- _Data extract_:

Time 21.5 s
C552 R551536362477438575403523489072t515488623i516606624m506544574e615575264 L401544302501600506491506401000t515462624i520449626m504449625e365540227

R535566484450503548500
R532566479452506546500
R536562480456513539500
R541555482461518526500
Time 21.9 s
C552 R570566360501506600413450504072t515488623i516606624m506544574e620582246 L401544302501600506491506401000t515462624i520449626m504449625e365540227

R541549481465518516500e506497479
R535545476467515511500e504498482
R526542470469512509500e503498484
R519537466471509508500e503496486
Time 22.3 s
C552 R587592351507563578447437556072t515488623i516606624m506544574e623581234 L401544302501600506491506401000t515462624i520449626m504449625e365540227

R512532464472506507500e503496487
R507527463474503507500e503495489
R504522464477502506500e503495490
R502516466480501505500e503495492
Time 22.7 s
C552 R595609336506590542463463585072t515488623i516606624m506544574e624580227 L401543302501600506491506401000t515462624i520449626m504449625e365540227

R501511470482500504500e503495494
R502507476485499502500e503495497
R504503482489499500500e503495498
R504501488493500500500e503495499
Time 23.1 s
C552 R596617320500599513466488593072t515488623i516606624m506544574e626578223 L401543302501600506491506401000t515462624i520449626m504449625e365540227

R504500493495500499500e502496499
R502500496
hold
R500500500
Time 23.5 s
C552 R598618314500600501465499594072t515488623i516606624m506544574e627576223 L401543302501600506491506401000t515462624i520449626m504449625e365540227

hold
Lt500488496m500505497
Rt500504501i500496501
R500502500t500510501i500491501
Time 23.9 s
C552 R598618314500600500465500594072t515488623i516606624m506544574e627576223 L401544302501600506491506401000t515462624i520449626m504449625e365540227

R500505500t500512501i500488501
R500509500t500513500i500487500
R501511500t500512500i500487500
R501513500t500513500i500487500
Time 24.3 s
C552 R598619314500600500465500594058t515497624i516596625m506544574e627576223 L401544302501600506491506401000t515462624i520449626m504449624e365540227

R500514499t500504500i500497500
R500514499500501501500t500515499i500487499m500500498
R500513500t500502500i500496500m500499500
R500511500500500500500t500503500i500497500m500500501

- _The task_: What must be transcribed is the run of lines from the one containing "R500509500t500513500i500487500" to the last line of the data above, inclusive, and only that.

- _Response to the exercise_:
R500509500t500513500i500487500
R501511500t500512500i500487500
R501513500t500513500i500487500
Time 24.3 s
C552 R598619314500600500465500594058t515497624i516596625m506544574e627576223 L401544302501600506491506401000t515462624i520449626m504449624e365540227

R500514499t500504500i500497500
R500514499500501501500t500515499i500487499m500500498
R500513500t500502500i500496500m500499500
R500511500500500500500t500503500i500497500m500500501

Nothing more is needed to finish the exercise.